December 13, 2013
In the Book Notes series, authors create and discuss a music playlist that relates in some way to their recently published book.
Previous contributors include Bret Easton Ellis, Kate Christensen, Kevin Brockmeier, George Pelecanos, Dana Spiotta, Amy Bloom, Aimee Bender, Myla Goldberg, Heidi Julavits, Hari Kunzru, and many others.
The stories in William VanDenBerg's short story collection Lake of Earth are intense, lyrical, and wonderfully dark.
Michael Kimball wrote of the book:
"The captivating stories in Lake of Earth are meticulously crafted and full of sure-handed description. William VanDenBerg writes so much story into so few lines that it’s easy to get lost in these bright fictions."
Here are seven pieces of music for the seven stories in Lake of Earth. With the exception of the Blackout Beach album, their influence is indirect. I find the music most in the settings of the stories—I hear Loscil’s slight piano in the emptying room of "Treatment," Christine Fellows’s urgent strings in the hospital of "Wife of Elijah," and Carey Mercer’s booming voice ringing all over the island of the title story.
Loscil - "City Hospital"
This 18-minute track is part of Wist Rec.’s Book Report Series, a group of releases inspired by literary works, so it seems fitting that it should feed into other writing. It’s difficult to write about "ambient" work like Loscil’s. The term itself is inaccurate—it suggests air-conditioner drone or construction site field recordings. "City Hospital" is more structured than that, consisting of quiet clicks, long, wave-like tones, and a final, elegant piano section that merges with static.

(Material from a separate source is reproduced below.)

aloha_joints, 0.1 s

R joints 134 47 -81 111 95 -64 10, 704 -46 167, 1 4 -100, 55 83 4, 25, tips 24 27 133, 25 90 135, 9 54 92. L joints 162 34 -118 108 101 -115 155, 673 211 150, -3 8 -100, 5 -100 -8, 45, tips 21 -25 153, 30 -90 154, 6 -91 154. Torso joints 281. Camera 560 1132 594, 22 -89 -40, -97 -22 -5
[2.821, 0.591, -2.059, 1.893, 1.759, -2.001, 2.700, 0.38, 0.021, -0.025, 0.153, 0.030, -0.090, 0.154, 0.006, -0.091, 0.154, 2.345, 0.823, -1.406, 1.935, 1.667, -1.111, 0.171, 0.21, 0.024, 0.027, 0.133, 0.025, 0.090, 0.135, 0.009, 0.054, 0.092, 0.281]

Destroyer - "My Favorite Year"
This song first gives the impression that it’s rooted in nostalgia, with lyrics similar to what the title "My Favorite Year" would suggest. There’s some groove-ish interplay between the guitar and bass, forceful drums, honest to god background vocals. We hear a "linger," a reluctant "moving on," fond descriptions of ecstasy use in 1993. But then there’s this anomalous section where Dan Bejar repeats the phrase, "Beware the company you reside in!" over mangled guitar strumming. It gives an edge to the song, provides it with teeth. It’s like the narrator is remembering a time that no sane person would consider worthy of nostalgia.
Christine Fellows - "What Makes The Cherry Red"
This track showcases Fellows’s skill with piano and string arrangements and successfully incorporates an array of natural sounds. The lyrics are less specific than some of her directly narrative songs, but they do convey a thematic arc about growth and decay, gain and loss.
The 2009 album from Frog Eyes's Carey Mercer had a huge influence on the title story. They share similar subjects: gender-based violence, water/island imagery, and what happens when you don’t respect something vastly larger than you. The album represents a huge step forward for Mercer. The recording is crisp and distinctive, the lyrics detail rich and expressive. His voice takes a similar leap—it’s never been more pliant, often layered as both a boom and a whisper. Along with his 2011 album Fuck Death, it forms the sound of a major artist pushing and exploring, advancing forward.
Simon Scott - "Sealevel.2"
Scott's Below Sea Level album is an depiction of the Fens in East Anglia, England. Scott weaves field recordings of the location with repeating drones and guitar to recreate an area filtered through memory. In the song "Sealevel.2," static hiss mimics and blends with the sound of insects and birds, as well as feet rustling through thick, wet underbrush. There’s guitar at times, which adds texture and a recognizable element to the track. I love creative work that takes me places I've never been before, and Below Sea Level has immersion to spare.
Tim Hecker - "In The Air III"
My wife described this song as "planetarium music," which should be taken as a compliment—we love planetariums. A piano weaves in and out over long, alien tones, creating tension between familiar and unfamiliar sounds. Hecker succeeds in twisting the basic identifiers of music into something unique, unheard before. I buy into the idea that there isn't anything actually new in art, which makes even the appearance of newness extraordinary. Whenever I listen to Hecker’s music, I’m constantly reminded of his originality (even if it’s just an illusion) and ability to push the boundaries of music.
Benoît Pioulard - "RTO"
Up to 2011, I mostly listened to pop, rock or some variant. It wasn't very conducive to writing—the lyrics got tangled into the words I was trying to get out. I had to find music I could write to, and Pioulard’s album Lasted was an effective gateway. It alternates between wordless, ambient sections, and folk-ish, guitar driven songs. In "RTO," the lyrics are always half buried in the mix, obscured by the melody and the overall haze of the track. It also brings to mind the fall and winter of that year, which was a stressful but positive time for me. The album is the sound of things turning out ok.